A 65-year-old female was scheduled to undergo pars plana vitrectomy (PPV) in her left eye for rhegmatogenous retinal detachment (RRD). During retrobulbar anesthesia, needle perforation of the globe occurred. Massive SRH in the inferotemporal quadrant together with vitreous hemorrhage were observed. The patient underwent PPV combined with retinotomy for removal of the massive SRH. After earlier surgical intervention, successful reattachment of the retina was achieved.
Inadvertent globe penetration during retrobulbar anesthesia is associated with a poor prognosis and may result in blindness. Timely detection and earlier intervention may be beneficial.
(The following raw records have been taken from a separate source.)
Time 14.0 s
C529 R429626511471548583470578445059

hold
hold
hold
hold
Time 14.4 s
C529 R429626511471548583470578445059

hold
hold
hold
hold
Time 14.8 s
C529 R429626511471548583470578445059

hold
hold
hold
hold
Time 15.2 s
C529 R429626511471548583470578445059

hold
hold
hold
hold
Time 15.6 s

Core Tip: Inadvertent globe penetration during retrobulbar anesthesia is an uncommon and serious complication. We present a case of needle perforation of the globe during retrobulbar injection. We discuss the results of our literature search for evidence related to reasons for needle perforation and complications related to perforation, as well as the clinical management of subretinal hemorrhage, in an effort to encourage ophthalmologists to pay more attention to this sight-threatening complication. If iatrogenic perforations occur, timely detection and earlier intervention may be beneficial for prognosis.